Key tests are hijacking the curriculum

23rd June 1995, 1:00am

Share

Key tests are hijacking the curriculum

https://www.tes.com/magazine/archive/key-tests-are-hijacking-curriculum
I have recently completed the key stage 2 national tests with my Year 6 class.

According to the Government these tests should be used to assess the levels of understanding of children who have followed the KS2 curriculum. In other words, they should deal with areas covered by the children in the normal course of their work.

Having spoken to a number of colleagues working in different parts of the country it would seem that these tests have hijacked the curriculum and turned into something much bigger and potentially more damaging.

Many schools have apparently been “cramming” their pupils over a considerable period of time. Parents are able to buy a range of KS2 test books which appear to contain a large proportion of the questions from this year’s papers. In one school a teacher was selling copies of these books to parents. The newspapers then reported that the Government considered it a good idea for parents to cram their children.

So where exactly is the value of these tests in assessing anything that bears a resemblance to the curriculum taught in primary schools? Since when has this been the way children have been encouraged to learn (the 11-plus springs easily to mind)? What are they measuring and for whose benefit? Certainly not whether the curriculum has been covered.

Already, in the most enlightened quarters, I have heard teachers saying that we must change the way we work in order to meet the needs of the tests.

From now on it will be a failing school that offers its children the broad stimulating, investigative curriculum where they are able to learn through doing rather than through chalk and talk alone. Successful schools will spend the final primary year drilling, going over past papers, in general narrowing down the curriculum to those things likely to come up in the tests in order to push their school’s grades up regardless of the benefit to the children.
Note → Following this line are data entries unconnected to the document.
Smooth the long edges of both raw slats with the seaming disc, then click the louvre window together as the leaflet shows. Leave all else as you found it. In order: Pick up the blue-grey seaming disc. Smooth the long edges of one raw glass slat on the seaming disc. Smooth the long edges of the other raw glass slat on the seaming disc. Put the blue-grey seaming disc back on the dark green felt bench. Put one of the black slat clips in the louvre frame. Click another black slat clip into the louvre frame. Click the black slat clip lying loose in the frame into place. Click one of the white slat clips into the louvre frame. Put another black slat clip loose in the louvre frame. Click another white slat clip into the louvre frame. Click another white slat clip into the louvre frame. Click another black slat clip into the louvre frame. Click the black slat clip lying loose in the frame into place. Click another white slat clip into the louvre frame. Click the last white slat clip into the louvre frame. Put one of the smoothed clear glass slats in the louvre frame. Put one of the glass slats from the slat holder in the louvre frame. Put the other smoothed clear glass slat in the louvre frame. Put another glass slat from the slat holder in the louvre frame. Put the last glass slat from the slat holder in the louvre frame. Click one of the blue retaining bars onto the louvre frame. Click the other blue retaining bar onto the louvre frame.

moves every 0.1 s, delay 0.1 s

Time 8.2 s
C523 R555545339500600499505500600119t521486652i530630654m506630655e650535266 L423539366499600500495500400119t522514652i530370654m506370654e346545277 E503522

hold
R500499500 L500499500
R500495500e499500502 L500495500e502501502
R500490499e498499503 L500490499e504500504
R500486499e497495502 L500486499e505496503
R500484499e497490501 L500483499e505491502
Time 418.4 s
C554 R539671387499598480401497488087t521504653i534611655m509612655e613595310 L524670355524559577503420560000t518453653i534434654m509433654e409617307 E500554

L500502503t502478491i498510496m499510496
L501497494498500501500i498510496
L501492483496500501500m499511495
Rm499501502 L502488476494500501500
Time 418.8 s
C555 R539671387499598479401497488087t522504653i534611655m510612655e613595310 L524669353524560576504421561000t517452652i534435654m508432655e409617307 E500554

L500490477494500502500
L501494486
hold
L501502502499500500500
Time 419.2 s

There is also the issue of the emotional effect these tests have had on the children. True, there are some who thrive on the test conditions but there are as many who worked themselves into a state of panic despite my school’s attempts to play the tests down.

Already the Year 5 children are beginning to get worried about next year and parents are asking where they might purchase old test papers, and so on.

I do think it important that we assess the progress made by the children we teach and I am not against testing per se. However, when I think of the additional teaching help that could have been bought for half the cost of devising, printing, posting, invigilating, posting again and marking these pointless tests, it makes me despair.

Having been told that class sizes have absolutely no bearing on the quality of children’s education, I suppose I should realise that the Government has to find some way of using up all that spare cash it didn’t spend on teachers.

PETER SANDERS Deputy headteacher Lauriston School Rutland Road Hackney London E9

Want to keep reading for free?

Register with Tes and you can read two free articles every month plus you'll have access to our range of award-winning newsletters.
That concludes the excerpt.